Patto di stabilità, il sì a malincuore della Meloni: “Meglio del passato”. Ignari i ministri al Colle

Patto di stabilità, il sì a malincuore della Meloni: "Meglio del passato". Ignari i ministri al Colle

Sono da poco passate le 17 quando Sergio Mattarella sta per entrare nell’immenso Salone dei Corazzieri del Quirinale per la tradizionale cerimonia dello scambio di auguri con i rappresentanti delle istituzioni e della società civile. Tra le prime file, un ministro di peso e che ha una certa confidenza con il dossier, continua a manifestare evidenti perplessità sull’eventualità che l’Ecofin in corso proprio negli stessi minuti si concluderà con un accordo sulla riforma del Patto di stabilità. Anzi, ipotizza un nuovo rinvio, a metà gennaio.
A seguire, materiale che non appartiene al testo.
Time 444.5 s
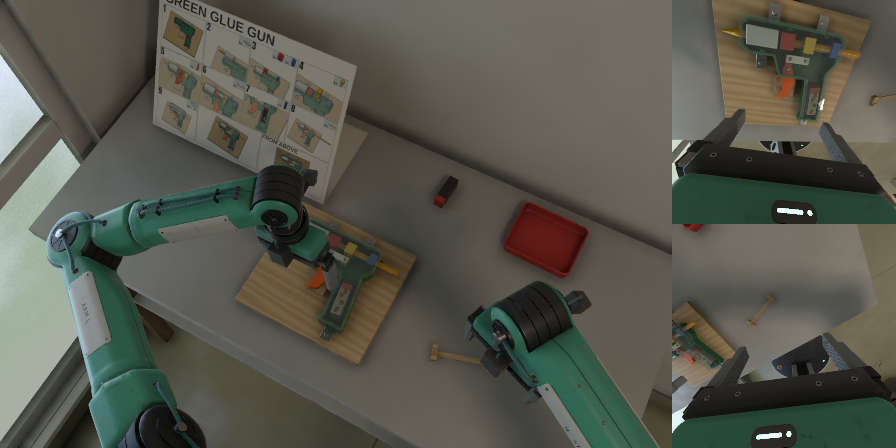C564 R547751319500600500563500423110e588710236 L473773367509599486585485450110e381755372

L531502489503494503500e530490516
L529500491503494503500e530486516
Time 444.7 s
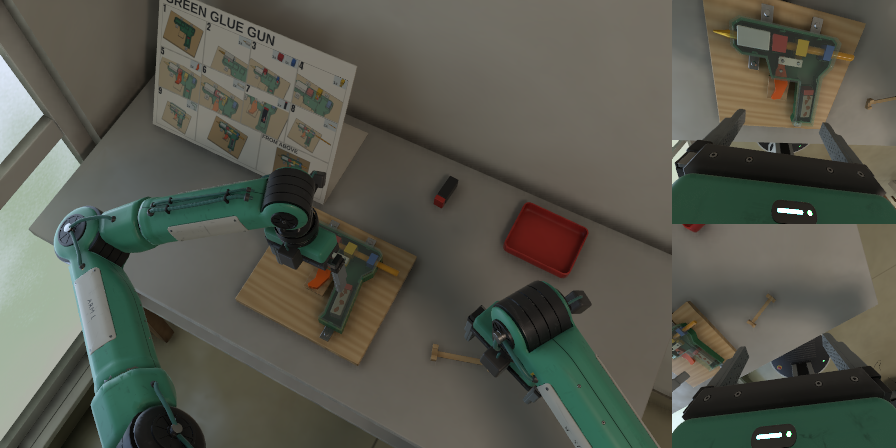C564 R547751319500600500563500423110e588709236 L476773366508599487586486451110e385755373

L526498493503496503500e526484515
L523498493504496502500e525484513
Di fatto, è la linea che Palazzo Chigi tiene ormai da qualche settimana e che ha ribadito al Consiglio Ue della scorsa settimana. Confermata – sempre al Colle, ma questa volta quando sono ormai passate le 18 e a cerimonia conclusa – da un altro ministro di prima fascia. Che mentre è nel cortile del Palazzo del Quirinale, ormai a pochi metri dal portone, dubita del cronista che gli chiede un commento sul via libera appena arrivato dall’Ecofin. «Ma figuriamoci…», sorride. Salvo poi arrendersi davanti ai flash d’agenzia mostratigli sullo smartphone.
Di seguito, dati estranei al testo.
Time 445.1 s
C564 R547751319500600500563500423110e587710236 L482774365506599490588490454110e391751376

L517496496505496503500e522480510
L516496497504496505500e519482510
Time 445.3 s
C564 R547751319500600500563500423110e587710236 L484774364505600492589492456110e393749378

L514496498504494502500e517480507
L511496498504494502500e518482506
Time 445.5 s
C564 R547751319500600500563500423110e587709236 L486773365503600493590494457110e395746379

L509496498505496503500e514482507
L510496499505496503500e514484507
Questa la cronaca della giornata. Che racconta di un corto circuito nelle fila del governo. O i due hanno dissimulato alla perfezione e senza la minima incertezza, oppure durante la riunione da remoto dell’Ecofin – «non ho niente contro le videoconferenze, ma anche no a chiudere via video un accordo che condiziona l’Italia per anni», aveva detto un non troppo profetico Giancarlo Giorgetti ad Atreju – qualcosa non è andato come si aspettava Palazzo Chigi. Certo, che a Bruxelles il clima delle ultime 48 ore fosse più disteso non è un mistero, come pure non è un segreto che il governo italiano non ha molto gradito l’accelerazione di martedì di Germania e Francia, con i rispettivi ministri delle Finanze – Christian Lindner e Bruno Le Maire – che hanno dato pubblicamente per fatto l’accordo, facendo per giunta sapere che anche l’Italia era sulla stessa linea. Per Giorgia Meloni non tanto un problema di merito (su cui in effetti l’intesa è sostanzialmente stata raggiunta da giorni) quanto di forma. Con Berlino e Parigi che hanno voluto far pesare il ruolo in Ue dell’asse franco-tedesco.
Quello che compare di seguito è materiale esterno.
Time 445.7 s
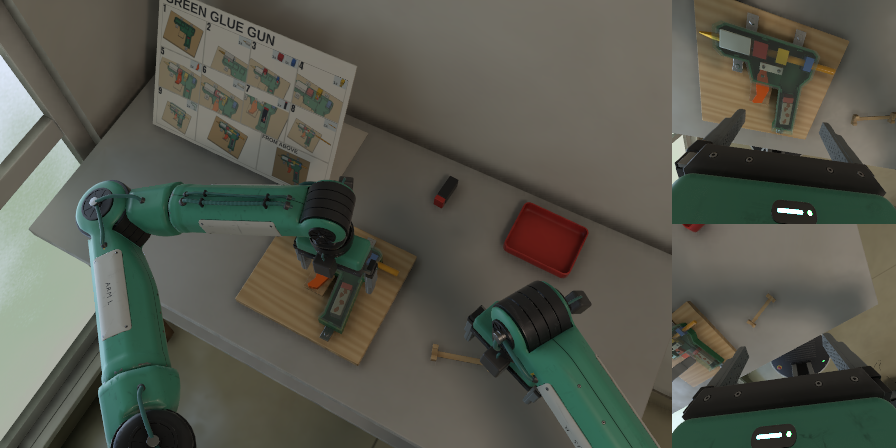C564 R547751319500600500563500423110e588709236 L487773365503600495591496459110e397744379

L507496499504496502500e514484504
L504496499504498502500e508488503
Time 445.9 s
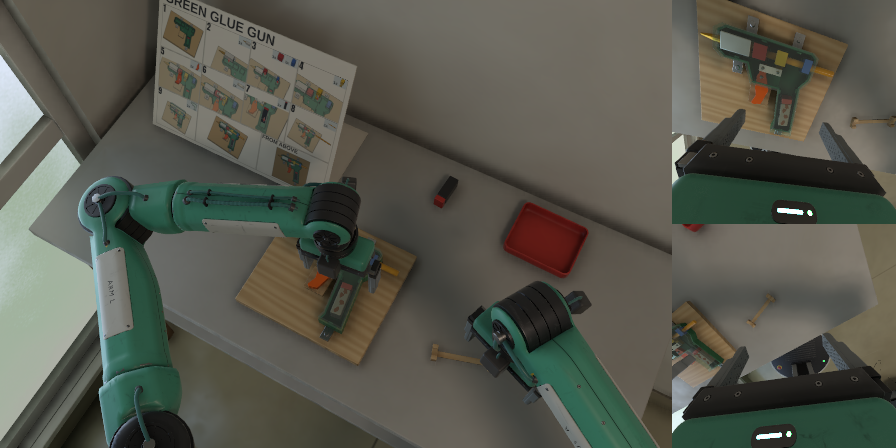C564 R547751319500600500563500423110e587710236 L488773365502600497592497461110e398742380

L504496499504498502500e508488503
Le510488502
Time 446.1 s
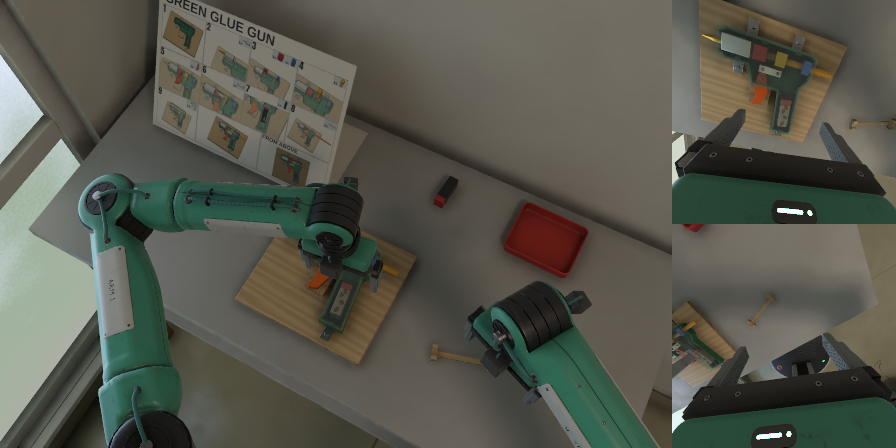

Appena le agenzie battono il via libera dell’Ecofin, arriva a stretto giro il plauso di Berlino, Parigi e dei vertici delle istituzioni europee («decisivo il contributo dell’Italia», dice il commissario all’Economia, Paolo Gentiloni). La Lega è inaspettatamente la prima ad applaudire all’intesa, mentre Fdi temporeggia. Le prime dichiarazioni di Fratelli d’Italia parlano di «compromesso», lo stesso termine che userà Meloni in una nota che arriva quando sono ormai le nove di sera: «Un compromesso di buonsenso». E ancora: «Nonostante posizioni di partenza molto distanti, il nuovo Patto risulta per l’Italia migliorativo rispetto al passato», con «meccanismi graduali di riduzione del debito e di rientro dagli elevati livelli di deficit del periodo Covid». La clausola transitoria triennale 2025-2027, infatti, prevede di tenere in considerazione l’aumento degli interessi sul debito nel calcolo del taglio del deficit. E permette a Parigi e Roma di rinviare la maggiore rigidità al 2027 (quando si voterà per le presidenziali in Francia e quando terminerà la legislatura in Italia).

Insomma, mentre al Quirinale diversi ministri si scambiano gli auguri convinti di un rinvio, Meloni e Giorgetti – dopo ripetuti contatti – decidono di mettere da parte la minaccia del veto e danno l’ok. La premier sente anche Matteo Salvini, ma è probabile che l’argomento della conversazione sia soprattutto il Mes. Oggi si riuniscono i capigruppo di maggioranza della commissione Bilancio della Camera e si capirà se c’è l’accordo per una ratifica ineluttabile. A ieri sera, in casa Lega giuravano ancora di essere pronti a votare «no».